O que prentendem, portanto, esses novos Promotores de Justiça Substitutos, senhores convidados, familiares e amigos presentes? É serem.... nada mais nada menos..... que insubstituíveis, porque saberão honrar o mandato promotorial nesta data recebido, não delegando uma responsabilidade que lhes é inerente.
E se falamos em sociedade, e em ideal, é porque falamos de família. Esta mesma que nos apoiou, nos formou, e nos incentivou; estes mesmos pais, presentes ou ausentes, que direta ou indiretamente, nos permitiram que chegássemos à concretização deste sonho.

Ao falarmos em família, queremos dizer algo mais do que a biologia diz ou próprio direito de família define. Quero falar em uma família de comunhão moral, de irmãos, amigos, indefinível conceitualmente, mas, sentida espiritualmente. Ou seja, todos aqueles que fizeram com que acreditássemos, que sendo nossa a decisão de sermos Promotores de Justiça, bastaria a honestidade da luta, pois apostavam, de alguma forma, em nosso talento.

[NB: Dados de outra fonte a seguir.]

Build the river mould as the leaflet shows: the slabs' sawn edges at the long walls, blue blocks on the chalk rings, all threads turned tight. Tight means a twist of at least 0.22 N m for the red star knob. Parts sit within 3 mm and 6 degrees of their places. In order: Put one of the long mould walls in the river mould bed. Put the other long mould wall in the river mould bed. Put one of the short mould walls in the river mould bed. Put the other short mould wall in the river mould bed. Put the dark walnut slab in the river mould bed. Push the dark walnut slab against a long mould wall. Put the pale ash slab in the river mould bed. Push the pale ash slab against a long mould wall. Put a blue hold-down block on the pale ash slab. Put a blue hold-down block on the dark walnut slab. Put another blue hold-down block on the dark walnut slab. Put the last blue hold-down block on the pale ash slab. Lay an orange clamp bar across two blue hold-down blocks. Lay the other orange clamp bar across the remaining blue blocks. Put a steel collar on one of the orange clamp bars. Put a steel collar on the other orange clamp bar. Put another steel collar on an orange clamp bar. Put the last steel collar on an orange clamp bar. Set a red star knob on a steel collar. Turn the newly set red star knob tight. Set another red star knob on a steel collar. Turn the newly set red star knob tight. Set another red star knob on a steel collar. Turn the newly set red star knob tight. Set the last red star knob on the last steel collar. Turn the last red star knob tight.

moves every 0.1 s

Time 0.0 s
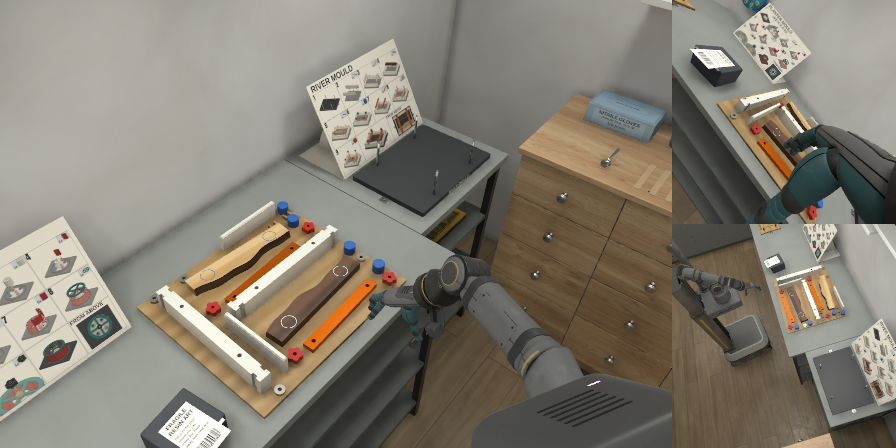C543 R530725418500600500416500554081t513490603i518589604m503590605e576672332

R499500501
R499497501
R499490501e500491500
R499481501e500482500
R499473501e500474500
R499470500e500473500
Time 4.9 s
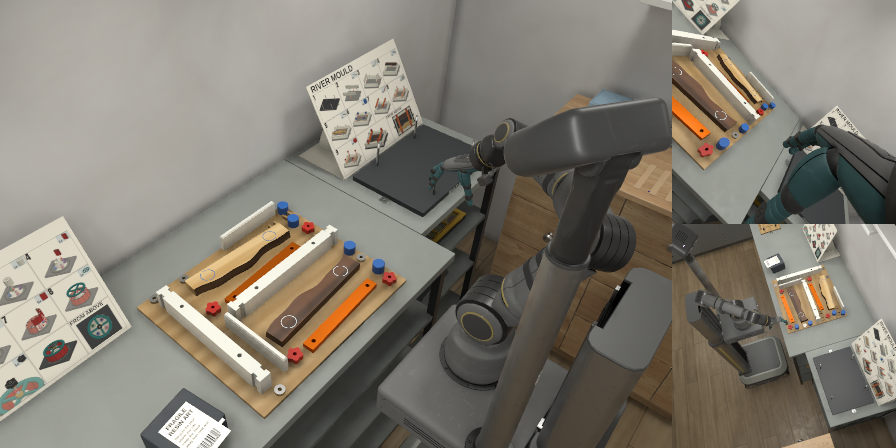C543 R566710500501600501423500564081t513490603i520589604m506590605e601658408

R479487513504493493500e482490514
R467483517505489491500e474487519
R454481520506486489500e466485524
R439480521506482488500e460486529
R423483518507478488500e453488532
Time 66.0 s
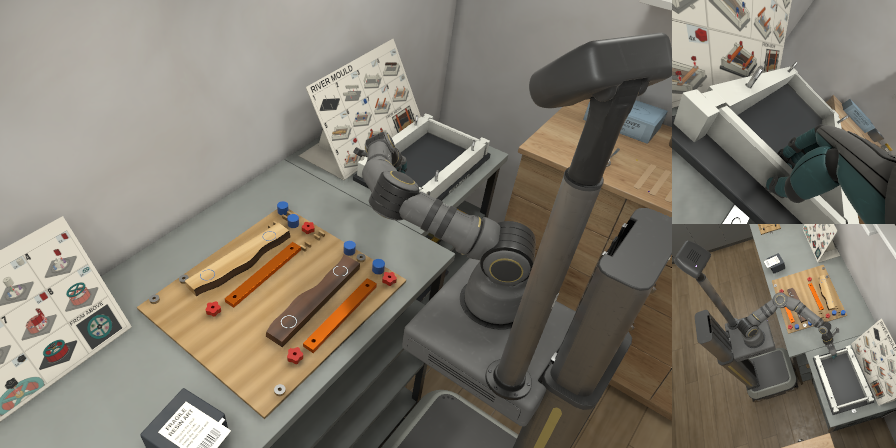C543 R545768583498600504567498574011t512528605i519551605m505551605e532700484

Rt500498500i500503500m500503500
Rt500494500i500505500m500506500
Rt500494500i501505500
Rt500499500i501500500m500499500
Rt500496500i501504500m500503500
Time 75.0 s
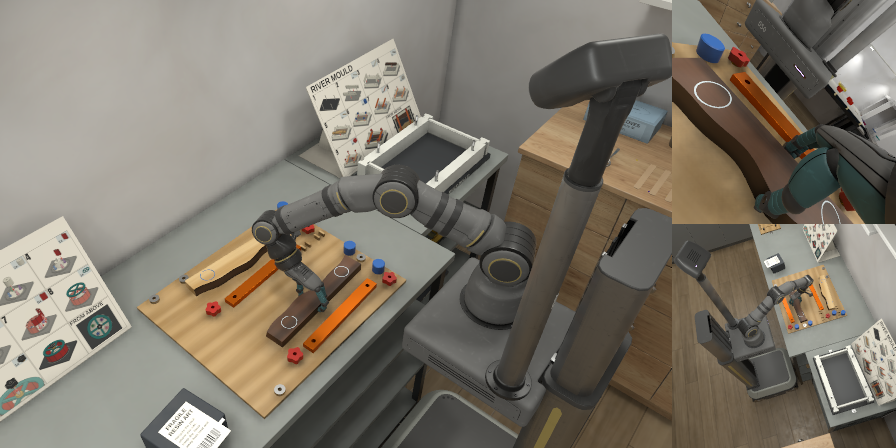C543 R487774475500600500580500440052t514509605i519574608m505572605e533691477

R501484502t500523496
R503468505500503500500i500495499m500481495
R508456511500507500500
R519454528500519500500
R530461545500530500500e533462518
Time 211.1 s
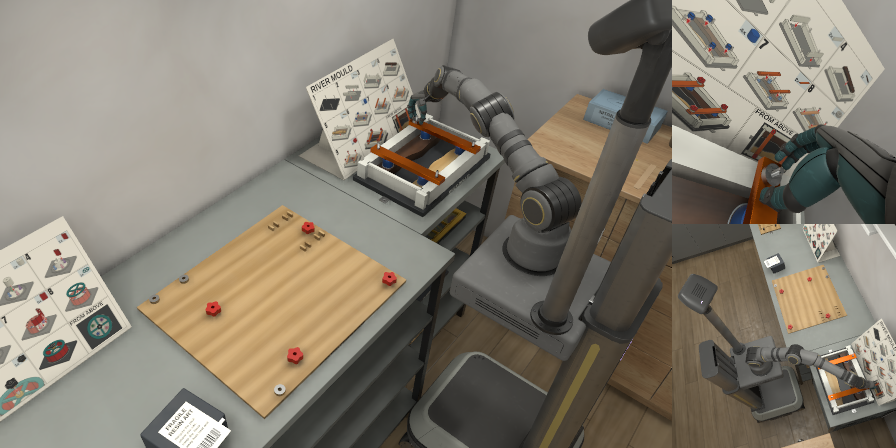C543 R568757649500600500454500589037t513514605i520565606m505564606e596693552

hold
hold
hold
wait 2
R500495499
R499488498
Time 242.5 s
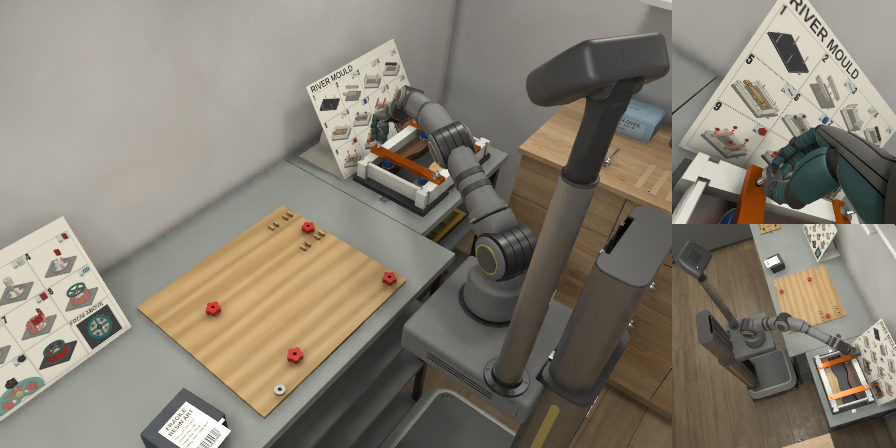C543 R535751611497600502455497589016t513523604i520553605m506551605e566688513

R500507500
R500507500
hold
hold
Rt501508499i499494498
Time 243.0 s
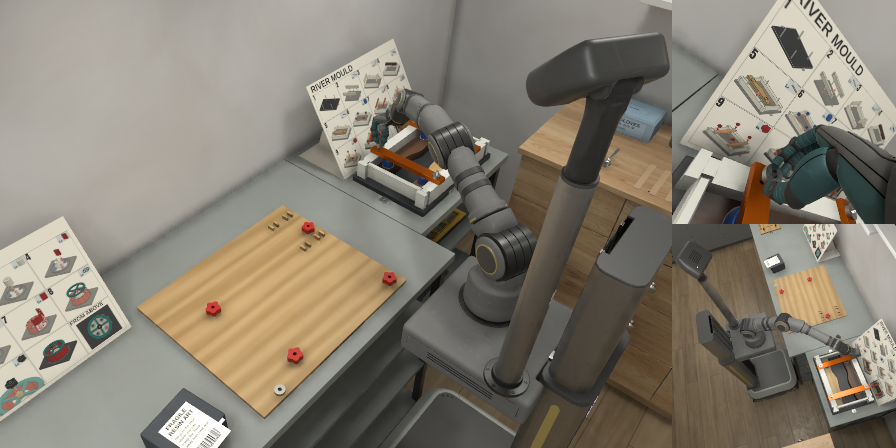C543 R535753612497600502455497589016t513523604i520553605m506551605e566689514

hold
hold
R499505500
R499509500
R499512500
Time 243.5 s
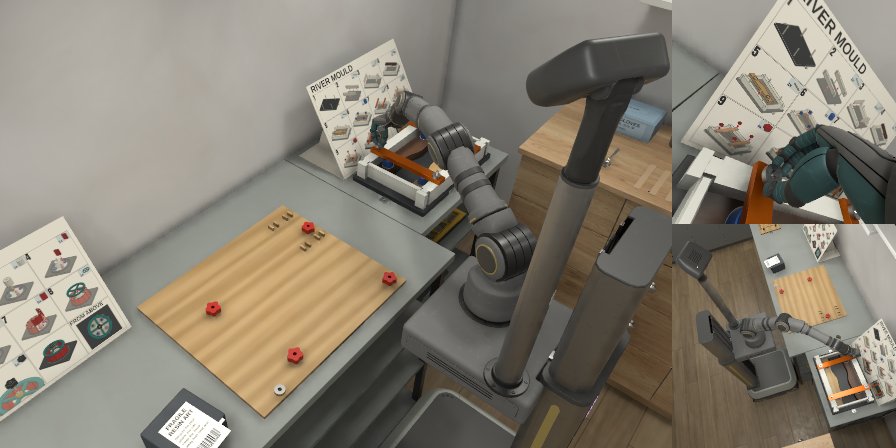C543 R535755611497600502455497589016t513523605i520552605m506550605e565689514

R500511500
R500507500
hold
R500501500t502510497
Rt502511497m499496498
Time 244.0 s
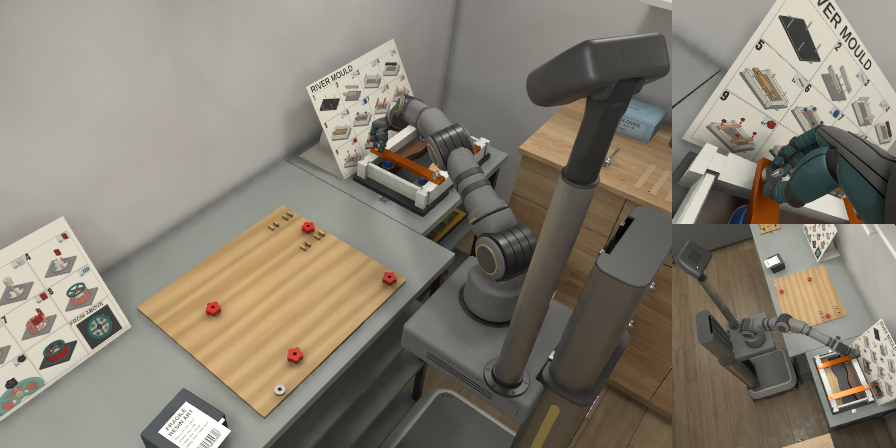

Meus colegas de Ministério Público, os novos e os que nos recebem; meus colegas de justiça, os que defendem, acusam, fiscalizam ou que julgam; meus familiares e amigos, os que tenho e os que farei, permitam-me ser a porta-voz de um agradecimento sincero a todos aqueles que indistintamente nos ajudaram a transformar na alquimia social, o nosso sonho em realidade, o candidato em Promotor; o cidadão em autoridade; o ideal, em ação.

Não é este um espaço de agradecimentos pessoais. Isto seria a traição de um mandato, pois este é um espaço plúrimo, onde converge a gratidão de todos. Por isso, a alegria desta posse há de ser dividida entre todos aqueles estiveram conosco na luta pela nossa aprovação, que sonharam nossos sonhos, e hoje, merecidamente, dividem conosco esta conquista.


Pode-se afirmar que tudo foi causa para esse resultado. Os livros que estudamos, e os que não estudamos; os cursos que fizemos; o estágio no Ministério Público ou o contacto com Promotores; os professores que tivemos. As nossas renúncias, em favor de nossos estudos.
Tudo foi causa e concausa a um só tempo, e é difícil depurar a causa mais importante. Mas, sem dúvida nenhuma, só estamos aqui, na eloqüência desta conquista, porque Deus quis, e porque Deus quer; uma vez que toda a autoridade procede de Deus. Que Ele nos conceda a sabedoria e a humildade necessárias para que alcancemos a excelência no exercício de tão grandiosa função.
A todos, e em nome de todos, uma vez recebida a identidade funcional, a gratidão pela recepção em nossa nova casa. Obrigada!